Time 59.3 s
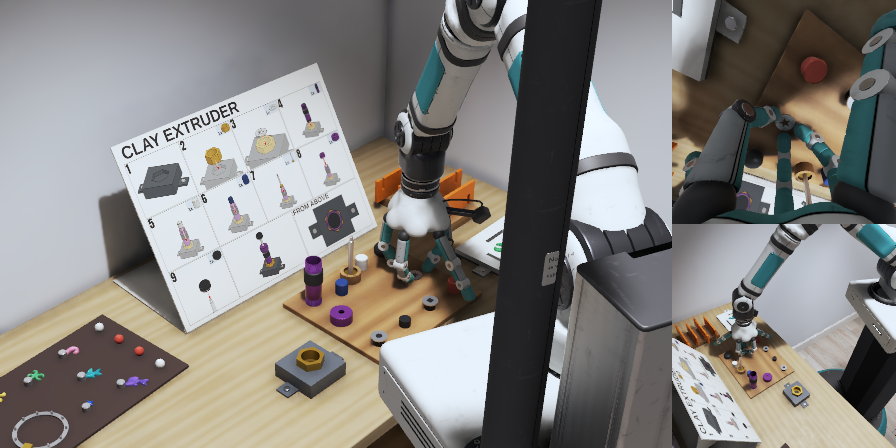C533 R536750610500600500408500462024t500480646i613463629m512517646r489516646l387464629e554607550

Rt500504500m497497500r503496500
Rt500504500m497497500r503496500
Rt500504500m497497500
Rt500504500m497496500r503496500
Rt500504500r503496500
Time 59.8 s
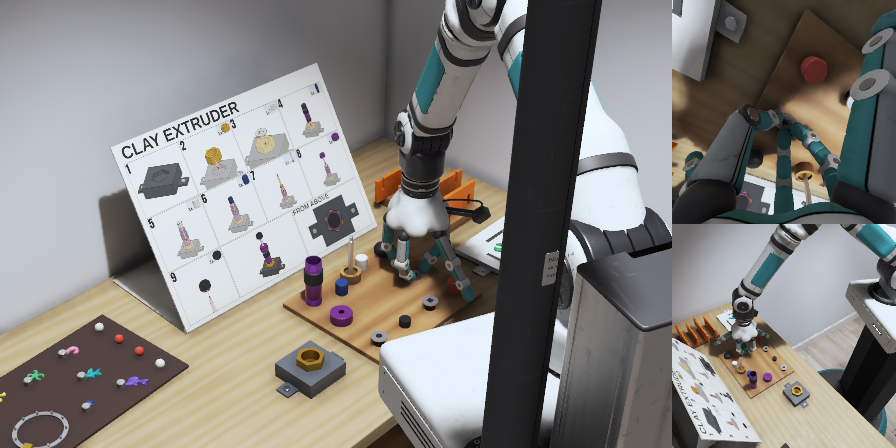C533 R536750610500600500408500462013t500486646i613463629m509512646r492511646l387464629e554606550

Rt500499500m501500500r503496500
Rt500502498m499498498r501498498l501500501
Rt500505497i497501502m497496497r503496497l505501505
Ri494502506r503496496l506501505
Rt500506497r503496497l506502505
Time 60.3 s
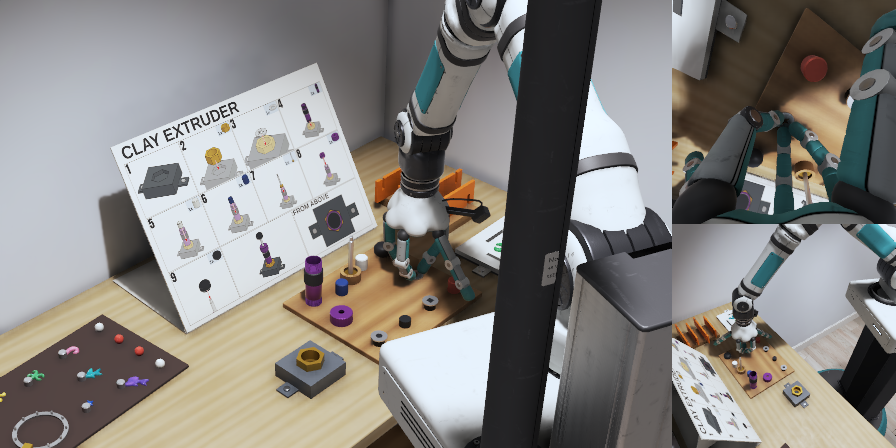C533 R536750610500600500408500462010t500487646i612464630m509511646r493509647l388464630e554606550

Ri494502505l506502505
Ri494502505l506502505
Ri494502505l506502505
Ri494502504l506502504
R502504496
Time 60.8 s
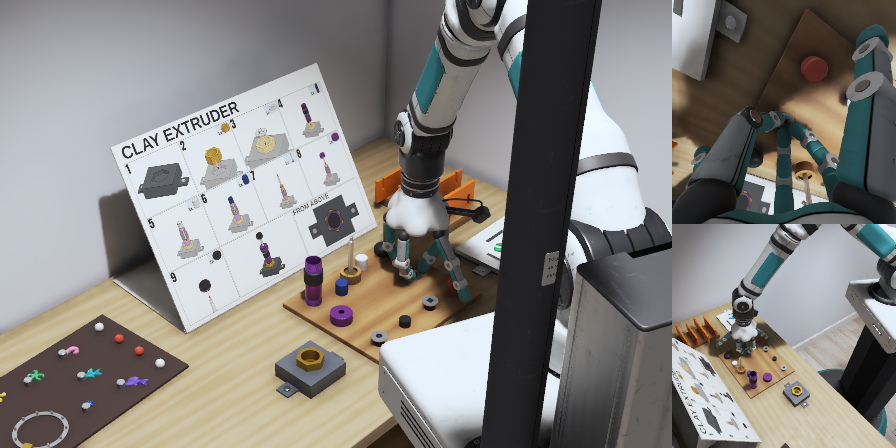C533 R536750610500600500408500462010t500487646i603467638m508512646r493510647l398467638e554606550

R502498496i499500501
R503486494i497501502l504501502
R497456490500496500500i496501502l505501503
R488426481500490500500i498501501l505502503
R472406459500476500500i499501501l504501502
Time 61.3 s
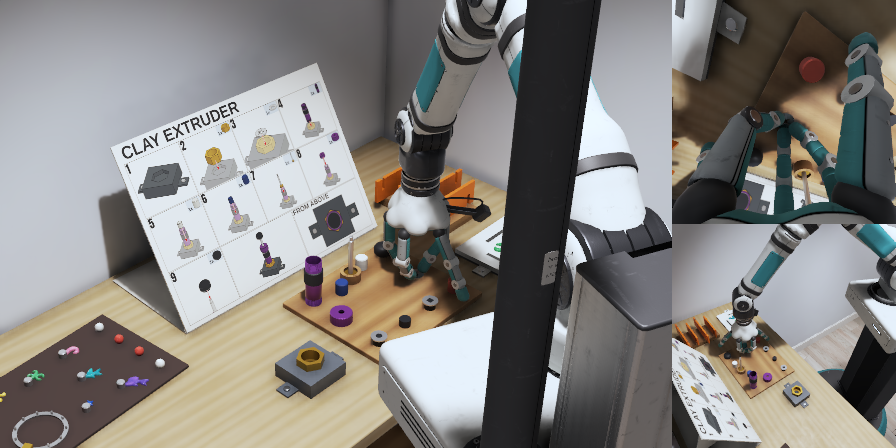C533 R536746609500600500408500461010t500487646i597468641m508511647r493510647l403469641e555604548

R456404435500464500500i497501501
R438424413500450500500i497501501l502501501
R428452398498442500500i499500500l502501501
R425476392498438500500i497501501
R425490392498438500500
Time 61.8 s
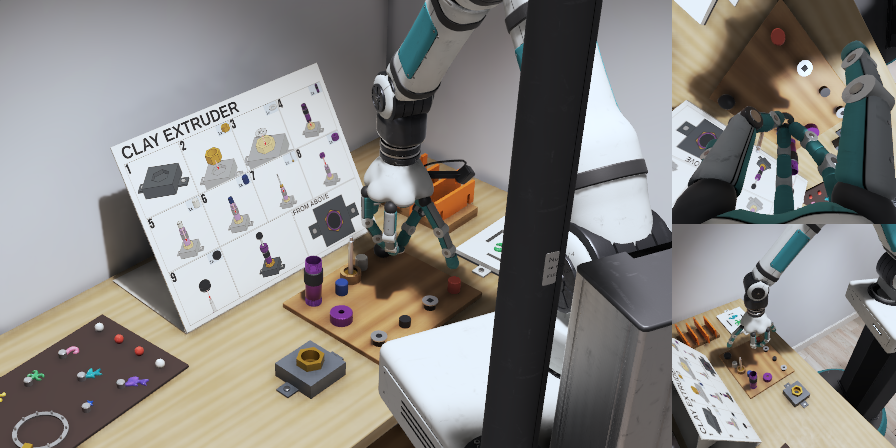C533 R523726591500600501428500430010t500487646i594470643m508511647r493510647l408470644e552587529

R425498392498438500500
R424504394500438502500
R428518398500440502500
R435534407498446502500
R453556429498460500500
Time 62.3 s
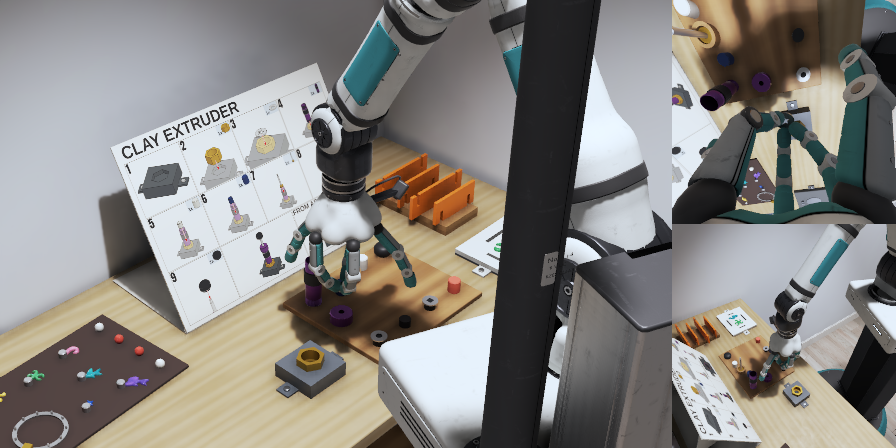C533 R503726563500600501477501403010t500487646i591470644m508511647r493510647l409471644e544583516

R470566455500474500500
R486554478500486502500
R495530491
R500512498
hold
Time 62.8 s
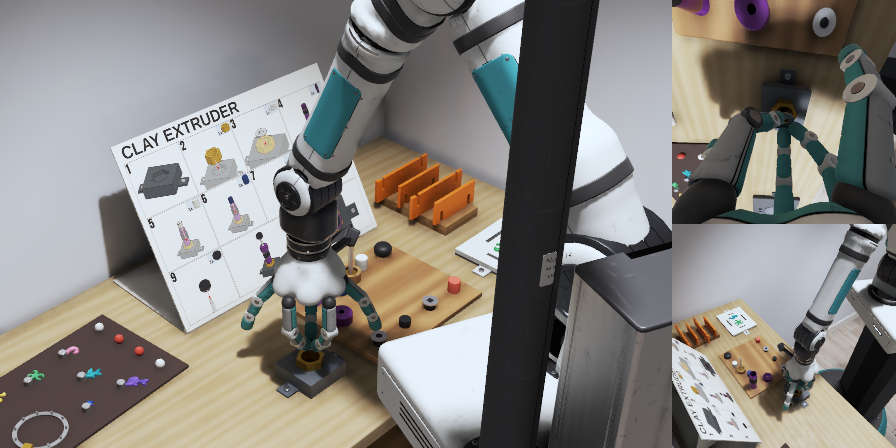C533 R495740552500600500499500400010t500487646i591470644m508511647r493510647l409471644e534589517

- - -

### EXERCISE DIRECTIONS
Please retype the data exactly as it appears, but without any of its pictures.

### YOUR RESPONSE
Time 59.3 s
C533 R536750610500600500408500462024t500480646i613463629m512517646r489516646l387464629e554607550

Rt500504500m497497500r503496500
Rt500504500m497497500r503496500
Rt500504500m497497500
Rt500504500m497496500r503496500
Rt500504500r503496500
Time 59.8 s
C533 R536750610500600500408500462013t500486646i613463629m509512646r492511646l387464629e554606550

Rt500499500m501500500r503496500
Rt500502498m499498498r501498498l501500501
Rt500505497i497501502m497496497r503496497l505501505
Ri494502506r503496496l506501505
Rt500506497r503496497l506502505
Time 60.3 s
C533 R536750610500600500408500462010t500487646i612464630m509511646r493509647l388464630e554606550

Ri494502505l506502505
Ri494502505l506502505
Ri494502505l506502505
Ri494502504l506502504
R502504496
Time 60.8 s
C533 R536750610500600500408500462010t500487646i603467638m508512646r493510647l398467638e554606550

R502498496i499500501
R503486494i497501502l504501502
R497456490500496500500i496501502l505501503
R488426481500490500500i498501501l505502503
R472406459500476500500i499501501l504501502
Time 61.3 s
C533 R536746609500600500408500461010t500487646i597468641m508511647r493510647l403469641e555604548

R456404435500464500500i497501501
R438424413500450500500i497501501l502501501
R428452398498442500500i499500500l502501501
R425476392498438500500i497501501
R425490392498438500500
Time 61.8 s
C533 R523726591500600501428500430010t500487646i594470643m508511647r493510647l408470644e552587529

R425498392498438500500
R424504394500438502500
R428518398500440502500
R435534407498446502500
R453556429498460500500
Time 62.3 s
C533 R503726563500600501477501403010t500487646i591470644m508511647r493510647l409471644e544583516

R470566455500474500500
R486554478500486502500
R495530491
R500512498
hold
Time 62.8 s
C533 R495740552500600500499500400010t500487646i591470644m508511647r493510647l409471644e534589517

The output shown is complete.